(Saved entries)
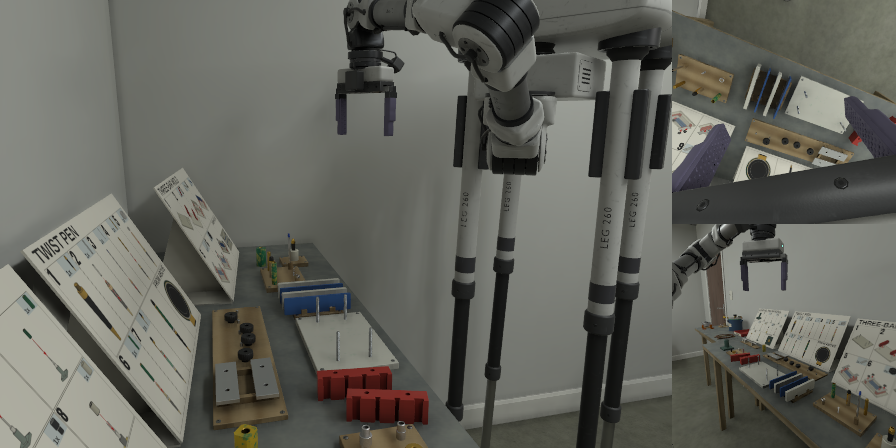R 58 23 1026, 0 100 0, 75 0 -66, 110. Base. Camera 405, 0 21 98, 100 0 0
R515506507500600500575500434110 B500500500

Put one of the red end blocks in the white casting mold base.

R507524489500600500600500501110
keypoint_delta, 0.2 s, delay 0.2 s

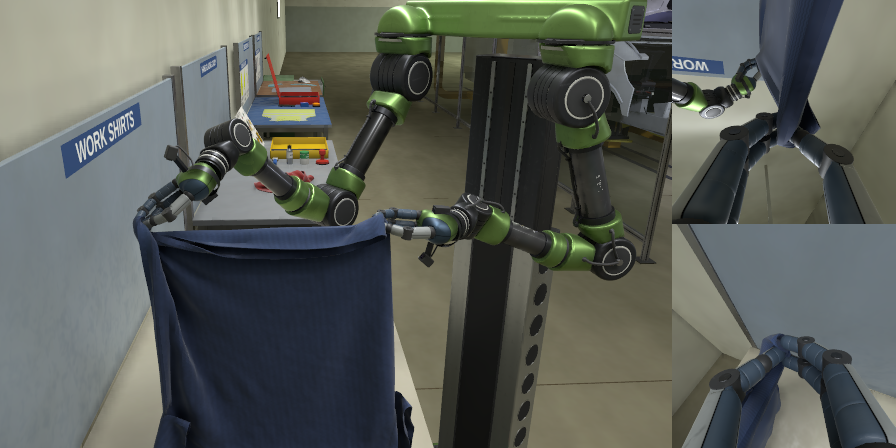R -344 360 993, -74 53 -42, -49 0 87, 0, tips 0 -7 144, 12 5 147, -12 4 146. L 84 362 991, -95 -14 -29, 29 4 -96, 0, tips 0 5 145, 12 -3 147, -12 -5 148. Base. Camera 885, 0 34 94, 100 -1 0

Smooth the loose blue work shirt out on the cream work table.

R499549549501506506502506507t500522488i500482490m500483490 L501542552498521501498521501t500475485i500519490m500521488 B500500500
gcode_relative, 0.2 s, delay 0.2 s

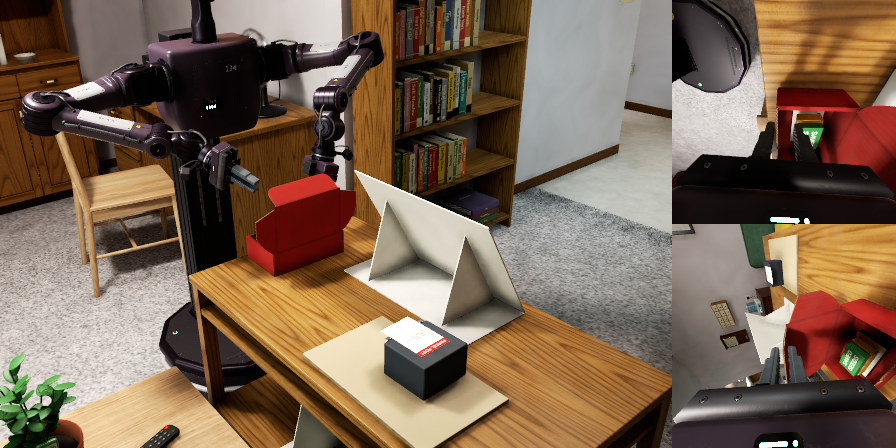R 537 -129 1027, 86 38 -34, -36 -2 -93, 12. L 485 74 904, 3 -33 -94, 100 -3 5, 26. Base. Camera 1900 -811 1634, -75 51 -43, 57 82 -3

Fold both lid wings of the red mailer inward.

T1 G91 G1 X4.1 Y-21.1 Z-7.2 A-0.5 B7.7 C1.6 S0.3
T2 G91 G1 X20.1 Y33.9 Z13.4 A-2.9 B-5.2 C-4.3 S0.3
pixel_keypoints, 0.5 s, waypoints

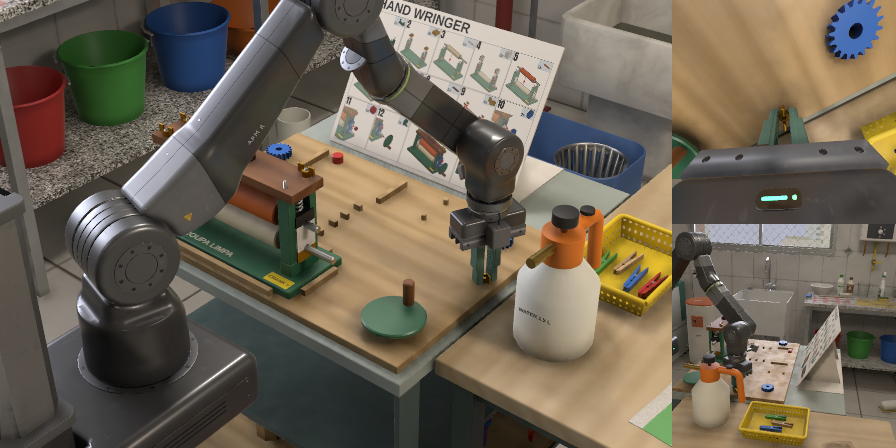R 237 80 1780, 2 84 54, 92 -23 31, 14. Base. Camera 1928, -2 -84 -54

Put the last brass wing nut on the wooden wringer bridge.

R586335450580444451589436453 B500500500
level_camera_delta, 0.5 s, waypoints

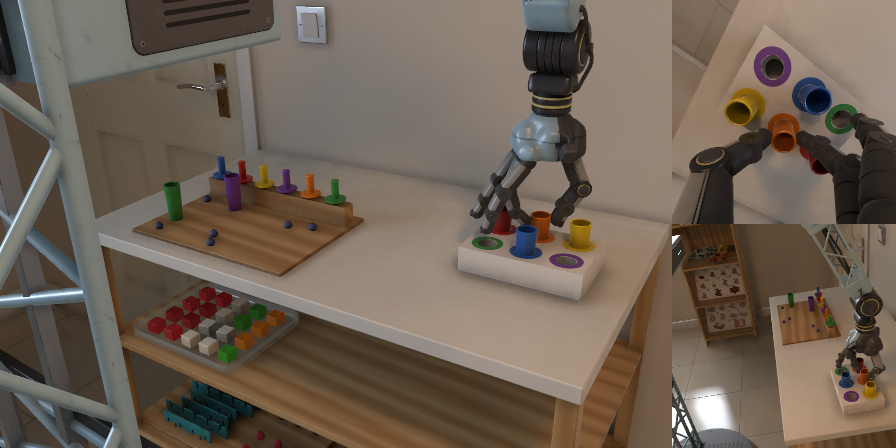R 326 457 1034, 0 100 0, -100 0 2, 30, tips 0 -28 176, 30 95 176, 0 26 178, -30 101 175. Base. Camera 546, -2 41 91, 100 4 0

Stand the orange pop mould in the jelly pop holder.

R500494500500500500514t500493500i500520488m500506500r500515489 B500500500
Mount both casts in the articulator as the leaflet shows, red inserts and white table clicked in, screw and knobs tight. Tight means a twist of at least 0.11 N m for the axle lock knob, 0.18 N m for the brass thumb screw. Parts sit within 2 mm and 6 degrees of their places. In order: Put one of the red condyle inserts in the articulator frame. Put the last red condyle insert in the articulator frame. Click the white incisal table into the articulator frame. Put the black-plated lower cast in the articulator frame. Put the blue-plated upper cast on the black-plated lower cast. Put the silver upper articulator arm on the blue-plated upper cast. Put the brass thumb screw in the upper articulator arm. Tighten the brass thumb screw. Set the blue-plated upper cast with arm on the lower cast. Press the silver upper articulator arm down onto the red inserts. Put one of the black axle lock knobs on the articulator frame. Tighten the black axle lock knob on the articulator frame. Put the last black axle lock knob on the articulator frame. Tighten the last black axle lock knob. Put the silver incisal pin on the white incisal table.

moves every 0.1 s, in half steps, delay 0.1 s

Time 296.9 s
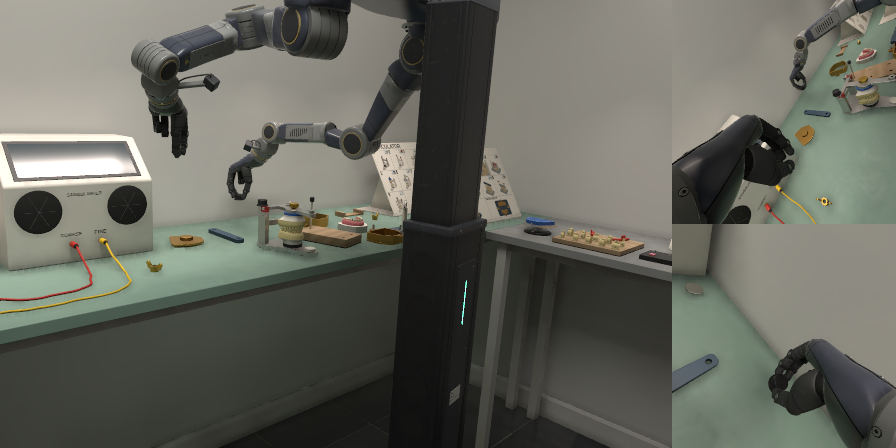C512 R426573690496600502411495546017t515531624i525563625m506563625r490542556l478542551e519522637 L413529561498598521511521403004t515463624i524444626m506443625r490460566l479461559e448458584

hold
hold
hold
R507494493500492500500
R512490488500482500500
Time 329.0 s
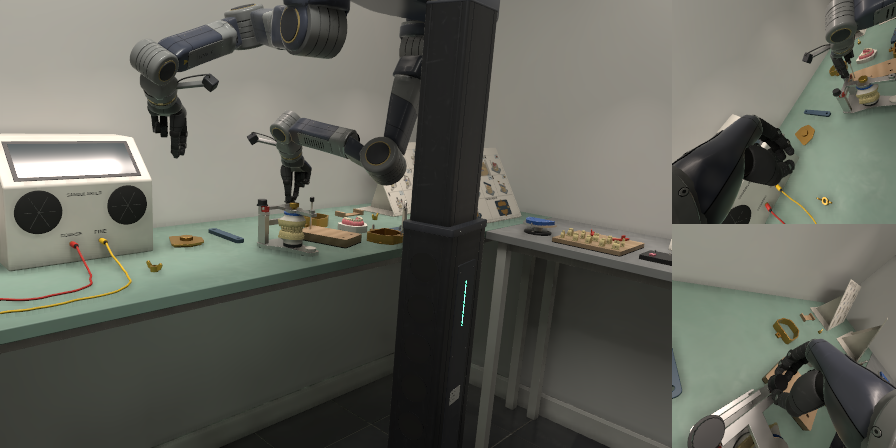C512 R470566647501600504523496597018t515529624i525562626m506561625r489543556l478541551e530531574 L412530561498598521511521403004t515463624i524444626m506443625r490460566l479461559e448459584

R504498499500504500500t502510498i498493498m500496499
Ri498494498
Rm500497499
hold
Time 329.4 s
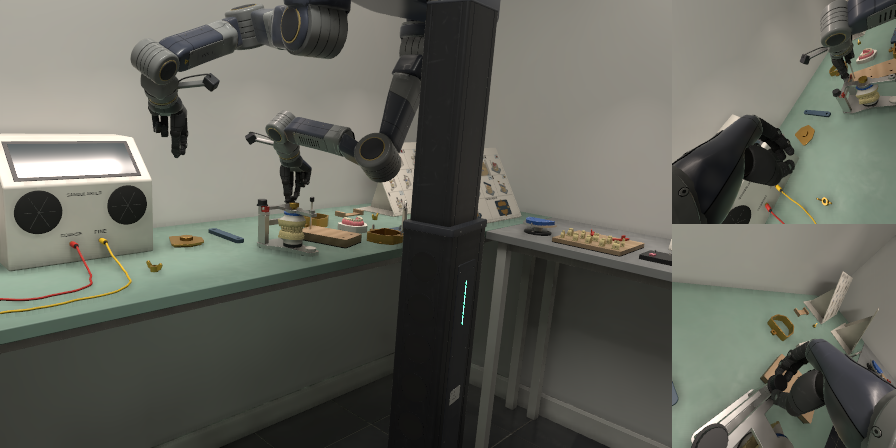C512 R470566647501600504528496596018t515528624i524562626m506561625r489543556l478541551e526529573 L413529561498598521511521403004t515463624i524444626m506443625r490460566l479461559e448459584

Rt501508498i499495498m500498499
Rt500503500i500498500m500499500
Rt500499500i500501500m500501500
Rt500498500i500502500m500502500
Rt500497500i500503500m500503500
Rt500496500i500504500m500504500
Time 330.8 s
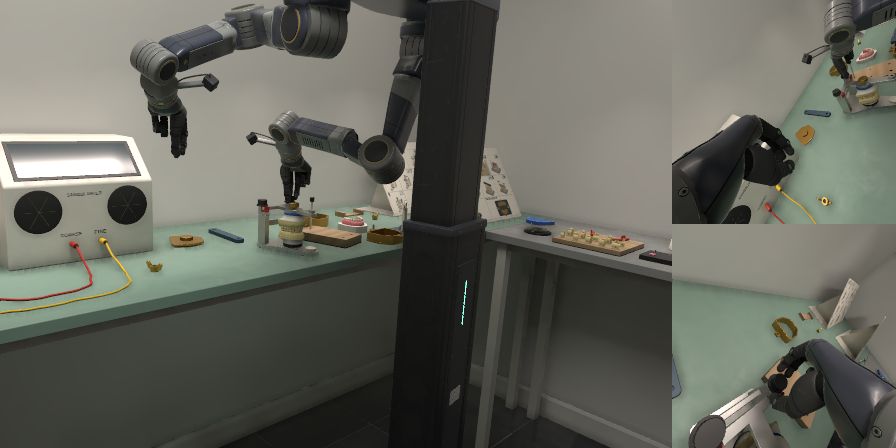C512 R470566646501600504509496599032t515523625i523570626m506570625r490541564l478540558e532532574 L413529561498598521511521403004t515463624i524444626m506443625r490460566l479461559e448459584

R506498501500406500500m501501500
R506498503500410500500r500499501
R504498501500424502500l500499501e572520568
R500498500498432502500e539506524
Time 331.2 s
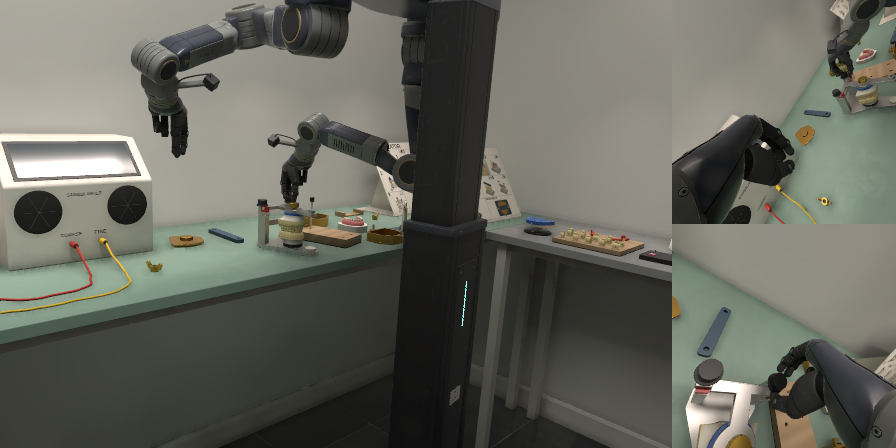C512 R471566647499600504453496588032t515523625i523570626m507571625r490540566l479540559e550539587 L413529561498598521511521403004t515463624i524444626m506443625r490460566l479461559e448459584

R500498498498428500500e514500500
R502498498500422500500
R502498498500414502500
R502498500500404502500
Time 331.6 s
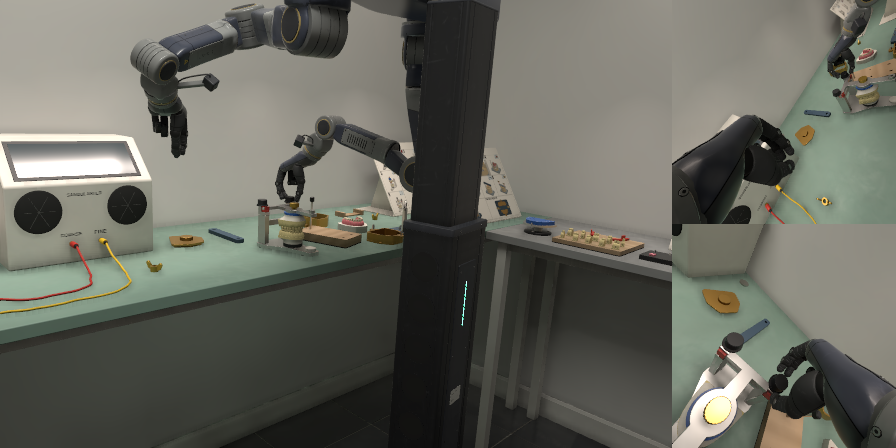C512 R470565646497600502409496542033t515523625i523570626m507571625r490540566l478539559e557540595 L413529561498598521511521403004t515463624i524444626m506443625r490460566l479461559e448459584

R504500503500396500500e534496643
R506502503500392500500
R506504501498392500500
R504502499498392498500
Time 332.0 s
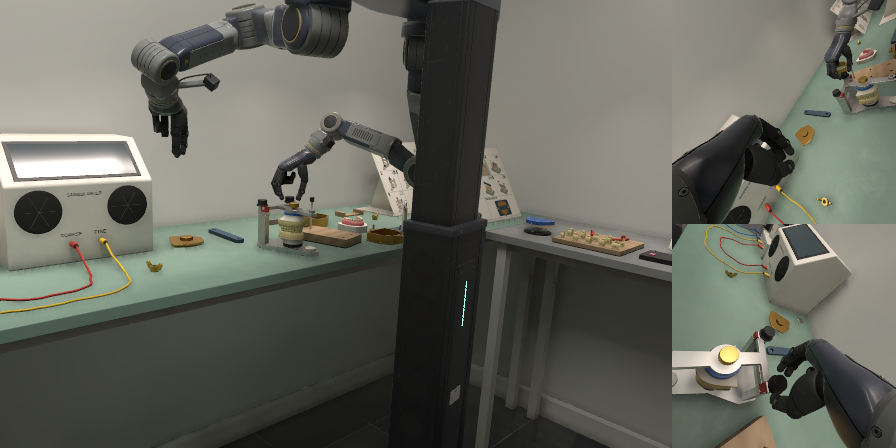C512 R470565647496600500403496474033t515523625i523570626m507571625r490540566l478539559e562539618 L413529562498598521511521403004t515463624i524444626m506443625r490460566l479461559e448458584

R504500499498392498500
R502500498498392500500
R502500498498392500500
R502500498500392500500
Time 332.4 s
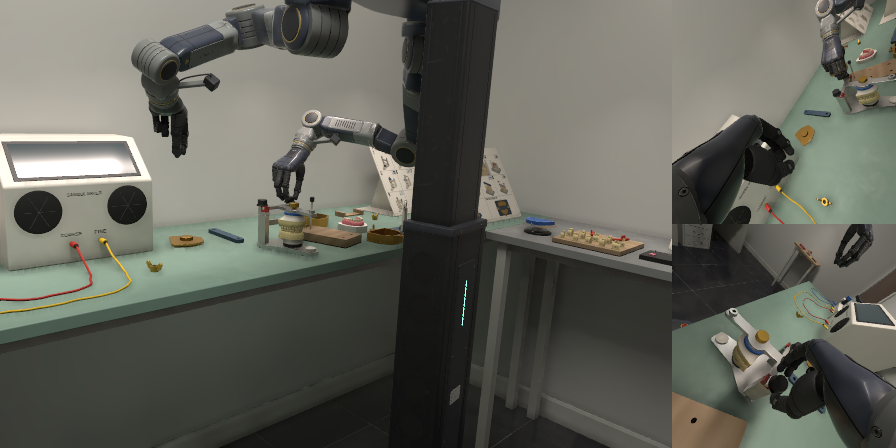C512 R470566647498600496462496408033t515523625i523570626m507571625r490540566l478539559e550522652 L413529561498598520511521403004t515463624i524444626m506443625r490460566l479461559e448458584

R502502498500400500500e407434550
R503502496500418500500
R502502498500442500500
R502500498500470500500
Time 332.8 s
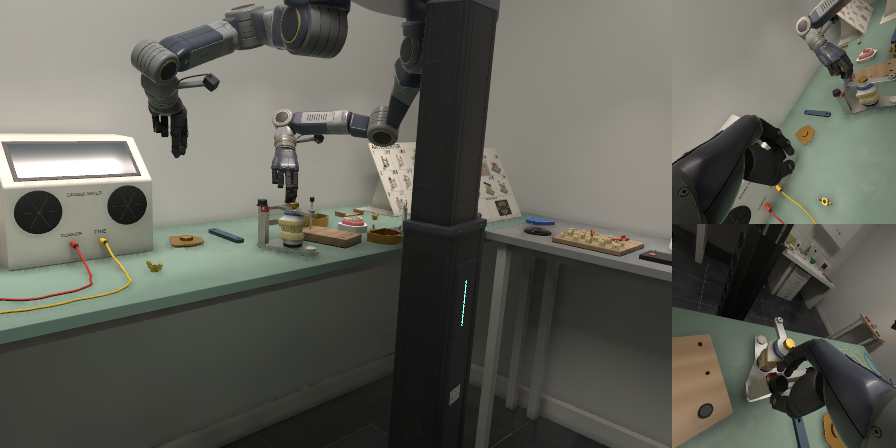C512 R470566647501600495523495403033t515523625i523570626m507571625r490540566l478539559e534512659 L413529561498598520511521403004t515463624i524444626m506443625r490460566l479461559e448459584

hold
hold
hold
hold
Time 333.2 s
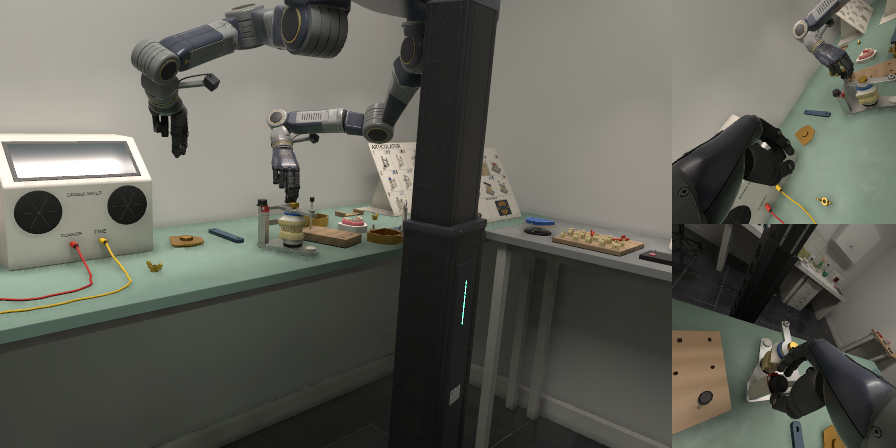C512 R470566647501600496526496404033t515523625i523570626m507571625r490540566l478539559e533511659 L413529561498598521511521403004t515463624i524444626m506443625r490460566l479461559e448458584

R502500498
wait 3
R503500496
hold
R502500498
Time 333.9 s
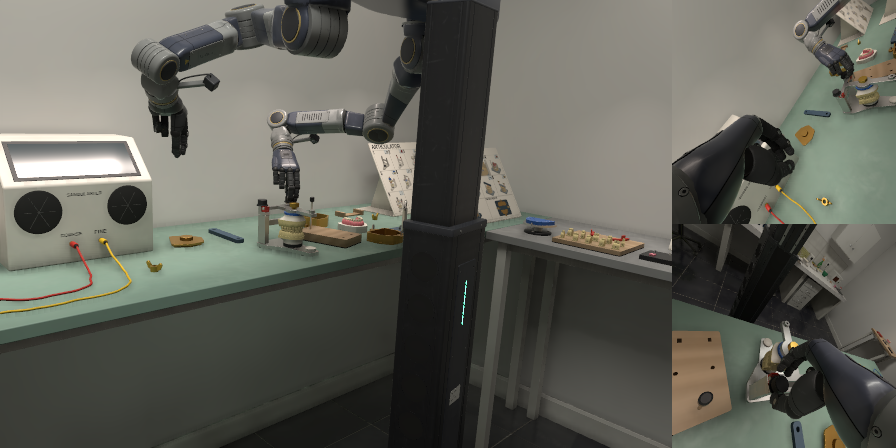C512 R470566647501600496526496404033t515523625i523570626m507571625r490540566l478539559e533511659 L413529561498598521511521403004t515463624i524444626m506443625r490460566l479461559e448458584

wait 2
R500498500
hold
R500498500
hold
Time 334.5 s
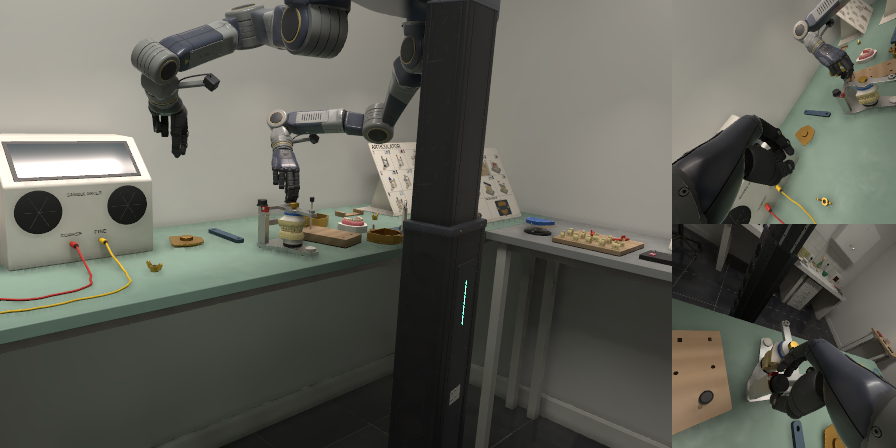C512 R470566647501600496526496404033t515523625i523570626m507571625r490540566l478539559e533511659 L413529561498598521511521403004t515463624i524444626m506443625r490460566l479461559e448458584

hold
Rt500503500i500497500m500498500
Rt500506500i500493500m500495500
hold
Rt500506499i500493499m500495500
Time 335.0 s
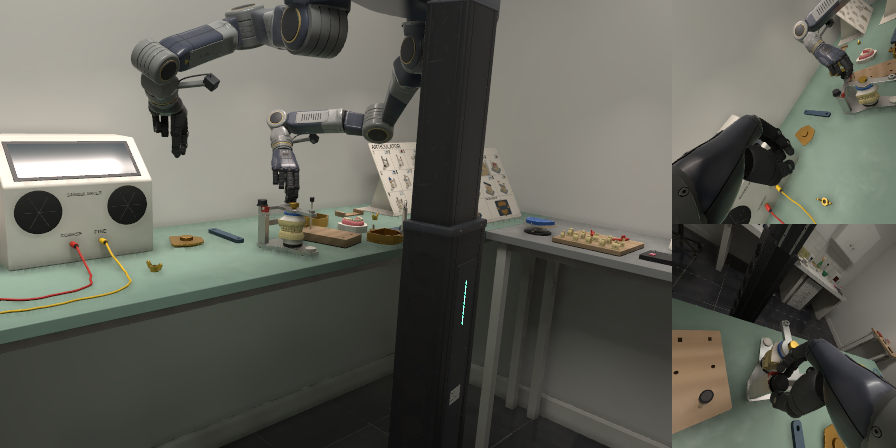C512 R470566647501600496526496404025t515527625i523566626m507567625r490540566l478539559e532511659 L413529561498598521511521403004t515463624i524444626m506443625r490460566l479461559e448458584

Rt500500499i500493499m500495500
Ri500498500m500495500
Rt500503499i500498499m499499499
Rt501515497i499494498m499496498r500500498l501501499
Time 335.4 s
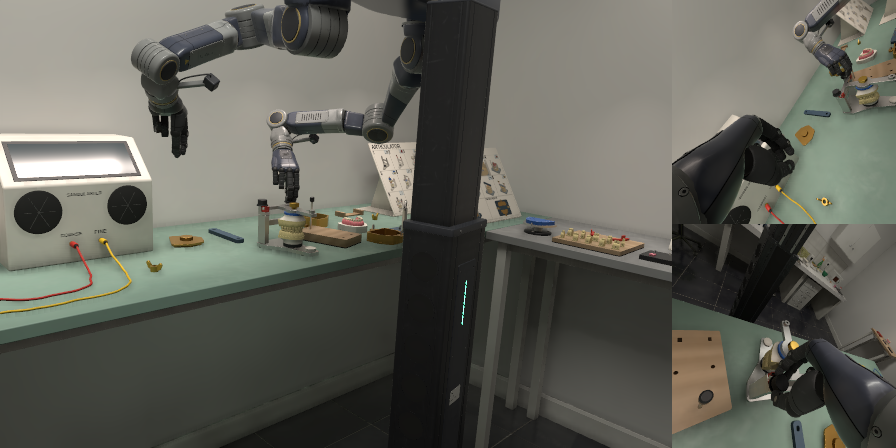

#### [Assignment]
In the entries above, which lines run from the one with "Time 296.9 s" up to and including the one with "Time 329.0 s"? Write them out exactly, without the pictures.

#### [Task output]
Time 296.9 s
C512 R426573690496600502411495546017t515531624i525563625m506563625r490542556l478542551e519522637 L413529561498598521511521403004t515463624i524444626m506443625r490460566l479461559e448458584

hold
hold
hold
R507494493500492500500
R512490488500482500500
Time 329.0 s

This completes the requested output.